If all you care is on-disk consistency, you are good to go with export -f or a complete shutdown
If you care about all data, use sync=always and fast SSDs
Regarding iSCSI/NFS as datastores for VMs, this overview may also be helpful (excerpt: use NFS or disable iSCSI writeback cache on the guest/VM Host; quiesce VM before taking a ZFS snapshot, ZFS will be fine anyway, but guest VM will only be crash-consistent)

In reply to follow-up questions from the comments (left out questions where I do not have any useful answers):

(1) "good news/COW" - what if top level blocks were about to update - will it always find a usable top level block (even if pointing to slightly old versions of the metadata tree)?
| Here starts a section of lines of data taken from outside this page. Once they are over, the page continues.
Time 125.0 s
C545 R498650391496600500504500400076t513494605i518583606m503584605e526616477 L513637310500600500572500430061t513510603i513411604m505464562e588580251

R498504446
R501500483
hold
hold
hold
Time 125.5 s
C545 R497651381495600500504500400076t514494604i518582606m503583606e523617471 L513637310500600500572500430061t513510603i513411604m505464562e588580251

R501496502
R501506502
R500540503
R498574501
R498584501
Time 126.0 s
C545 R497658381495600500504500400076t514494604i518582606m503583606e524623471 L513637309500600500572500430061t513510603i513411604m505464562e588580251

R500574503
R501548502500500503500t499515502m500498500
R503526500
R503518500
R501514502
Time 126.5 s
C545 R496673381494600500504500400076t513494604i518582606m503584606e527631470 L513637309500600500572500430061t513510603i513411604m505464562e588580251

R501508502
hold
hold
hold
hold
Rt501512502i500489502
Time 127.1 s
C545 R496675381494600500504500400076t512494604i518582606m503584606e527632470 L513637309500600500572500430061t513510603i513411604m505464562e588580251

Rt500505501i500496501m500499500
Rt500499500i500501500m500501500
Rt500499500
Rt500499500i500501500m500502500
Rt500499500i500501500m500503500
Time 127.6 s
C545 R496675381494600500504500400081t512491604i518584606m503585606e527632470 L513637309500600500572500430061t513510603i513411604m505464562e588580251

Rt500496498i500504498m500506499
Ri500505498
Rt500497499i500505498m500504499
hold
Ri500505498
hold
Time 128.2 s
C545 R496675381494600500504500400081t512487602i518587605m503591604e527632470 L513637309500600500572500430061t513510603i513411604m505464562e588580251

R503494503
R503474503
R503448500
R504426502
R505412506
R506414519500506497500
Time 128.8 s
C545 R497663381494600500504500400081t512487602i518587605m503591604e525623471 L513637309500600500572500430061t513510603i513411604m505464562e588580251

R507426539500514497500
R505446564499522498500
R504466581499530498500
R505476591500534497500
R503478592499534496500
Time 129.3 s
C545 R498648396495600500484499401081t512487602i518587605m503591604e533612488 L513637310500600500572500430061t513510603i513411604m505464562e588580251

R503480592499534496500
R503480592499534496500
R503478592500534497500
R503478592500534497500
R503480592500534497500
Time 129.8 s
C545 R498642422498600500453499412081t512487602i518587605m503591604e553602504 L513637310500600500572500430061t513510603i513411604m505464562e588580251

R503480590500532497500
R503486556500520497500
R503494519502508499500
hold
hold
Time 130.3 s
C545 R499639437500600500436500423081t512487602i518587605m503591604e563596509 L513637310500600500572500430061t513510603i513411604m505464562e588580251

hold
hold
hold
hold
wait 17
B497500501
How bad can that get?

Worst case would be that the uberblock (the one at the top of all others) is damaged on all redundant devices. Because there is no block above it, you cannot reconstruct it from above, so there exist several copies of each uberblock (IIRC it was about 3 or 4), so one can be lost and a replacement copy is still there.

(2) I'm familiar with TXGs and use ESXi. Using APC UPS + good PSU/hw + P3700 NVMe ZIL so it's decent power + fast ZIL. But unlikely that current writes will all be sync and as you say, sync=always is slow. But your reply does raise a thought, I might do some performance testing. I'm using dedup (4x saving, worth it), so write=slow anyway (has to lookup DDT). Reason being sync=always only affects write which is slow anyway due to DDT. But setting sync=always forces ZIL, ZIL is very fast and and that makes long TXGs safe which might mean disk access is more efficient. Or it might kill latency. No idea which! Might have to try!

I have no real experience with dedup, so I cannot say anything useful here, except that you already have made good choices in hardware (low latency, high random 64k write IOPS, NVMe interface). It could only be faster if you invest in some really expensive permanent RAM drive (ZeusRAM et al.).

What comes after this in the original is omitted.